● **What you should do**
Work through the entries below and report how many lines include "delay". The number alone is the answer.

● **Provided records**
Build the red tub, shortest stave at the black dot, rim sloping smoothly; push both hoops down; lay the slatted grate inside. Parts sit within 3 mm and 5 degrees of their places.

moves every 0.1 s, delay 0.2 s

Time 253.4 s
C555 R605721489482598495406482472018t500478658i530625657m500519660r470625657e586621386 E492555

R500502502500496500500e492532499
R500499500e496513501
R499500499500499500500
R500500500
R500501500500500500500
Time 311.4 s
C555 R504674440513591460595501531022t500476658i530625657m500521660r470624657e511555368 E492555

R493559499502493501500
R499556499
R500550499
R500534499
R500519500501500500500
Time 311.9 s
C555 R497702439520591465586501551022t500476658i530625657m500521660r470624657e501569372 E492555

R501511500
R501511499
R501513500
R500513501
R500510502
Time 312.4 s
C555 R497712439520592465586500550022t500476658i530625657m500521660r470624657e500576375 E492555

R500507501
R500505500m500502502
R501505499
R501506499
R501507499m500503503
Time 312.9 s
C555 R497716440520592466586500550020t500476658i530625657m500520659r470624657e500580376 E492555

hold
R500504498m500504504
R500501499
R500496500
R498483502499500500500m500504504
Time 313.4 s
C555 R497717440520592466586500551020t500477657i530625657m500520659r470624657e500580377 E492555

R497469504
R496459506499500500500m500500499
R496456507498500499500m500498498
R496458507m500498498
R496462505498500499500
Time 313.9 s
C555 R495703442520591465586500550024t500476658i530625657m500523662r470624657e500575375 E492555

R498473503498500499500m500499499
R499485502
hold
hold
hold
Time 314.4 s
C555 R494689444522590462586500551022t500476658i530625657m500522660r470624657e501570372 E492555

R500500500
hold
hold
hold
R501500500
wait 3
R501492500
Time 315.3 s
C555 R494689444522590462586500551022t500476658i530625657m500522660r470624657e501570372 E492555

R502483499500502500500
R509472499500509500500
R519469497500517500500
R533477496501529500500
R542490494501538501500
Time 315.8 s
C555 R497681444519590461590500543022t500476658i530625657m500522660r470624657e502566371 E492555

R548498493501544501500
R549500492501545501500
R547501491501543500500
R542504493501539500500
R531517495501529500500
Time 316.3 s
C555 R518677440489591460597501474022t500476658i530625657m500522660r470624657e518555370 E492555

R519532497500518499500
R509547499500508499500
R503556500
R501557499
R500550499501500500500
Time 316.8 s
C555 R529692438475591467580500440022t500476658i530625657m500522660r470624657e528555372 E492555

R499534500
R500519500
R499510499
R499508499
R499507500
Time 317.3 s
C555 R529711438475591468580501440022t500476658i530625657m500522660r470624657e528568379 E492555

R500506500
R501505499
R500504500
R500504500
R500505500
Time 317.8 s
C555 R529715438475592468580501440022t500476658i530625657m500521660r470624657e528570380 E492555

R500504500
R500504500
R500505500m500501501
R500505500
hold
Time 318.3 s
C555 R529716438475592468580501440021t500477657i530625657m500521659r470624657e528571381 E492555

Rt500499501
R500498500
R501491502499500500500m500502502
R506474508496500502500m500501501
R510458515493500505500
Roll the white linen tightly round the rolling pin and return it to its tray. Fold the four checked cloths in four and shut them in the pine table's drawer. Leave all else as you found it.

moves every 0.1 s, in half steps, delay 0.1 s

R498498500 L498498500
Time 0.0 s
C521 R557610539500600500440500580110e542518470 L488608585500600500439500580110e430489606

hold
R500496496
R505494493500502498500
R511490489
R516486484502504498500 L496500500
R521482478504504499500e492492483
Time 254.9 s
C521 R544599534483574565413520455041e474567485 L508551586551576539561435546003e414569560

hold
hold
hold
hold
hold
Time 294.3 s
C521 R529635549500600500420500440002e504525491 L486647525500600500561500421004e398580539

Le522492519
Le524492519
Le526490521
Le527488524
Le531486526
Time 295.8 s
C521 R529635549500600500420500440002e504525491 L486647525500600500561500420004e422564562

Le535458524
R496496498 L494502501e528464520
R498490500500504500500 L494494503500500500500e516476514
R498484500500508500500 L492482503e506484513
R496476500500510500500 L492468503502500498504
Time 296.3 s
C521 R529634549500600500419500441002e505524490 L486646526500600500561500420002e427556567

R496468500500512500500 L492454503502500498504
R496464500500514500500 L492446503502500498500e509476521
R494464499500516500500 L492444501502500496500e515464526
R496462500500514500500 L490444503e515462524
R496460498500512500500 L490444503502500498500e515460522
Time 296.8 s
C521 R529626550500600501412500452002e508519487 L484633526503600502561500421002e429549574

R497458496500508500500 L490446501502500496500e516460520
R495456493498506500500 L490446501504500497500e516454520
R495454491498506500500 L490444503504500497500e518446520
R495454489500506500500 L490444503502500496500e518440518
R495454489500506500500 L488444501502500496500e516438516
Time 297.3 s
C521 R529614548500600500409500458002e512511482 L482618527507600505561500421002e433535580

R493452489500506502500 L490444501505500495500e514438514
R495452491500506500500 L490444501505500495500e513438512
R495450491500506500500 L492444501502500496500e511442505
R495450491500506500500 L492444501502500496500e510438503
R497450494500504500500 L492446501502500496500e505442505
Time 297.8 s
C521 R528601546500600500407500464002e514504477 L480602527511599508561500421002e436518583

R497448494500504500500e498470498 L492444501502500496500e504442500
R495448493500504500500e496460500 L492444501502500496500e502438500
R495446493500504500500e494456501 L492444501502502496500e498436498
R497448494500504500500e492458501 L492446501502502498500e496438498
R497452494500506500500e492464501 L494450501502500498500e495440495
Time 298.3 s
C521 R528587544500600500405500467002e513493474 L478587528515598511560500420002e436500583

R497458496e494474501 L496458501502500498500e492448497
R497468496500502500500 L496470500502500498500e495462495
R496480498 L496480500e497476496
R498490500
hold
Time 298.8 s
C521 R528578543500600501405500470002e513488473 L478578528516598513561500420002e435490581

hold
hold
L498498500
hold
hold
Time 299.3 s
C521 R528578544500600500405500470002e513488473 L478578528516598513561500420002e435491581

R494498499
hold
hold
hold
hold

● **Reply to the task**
2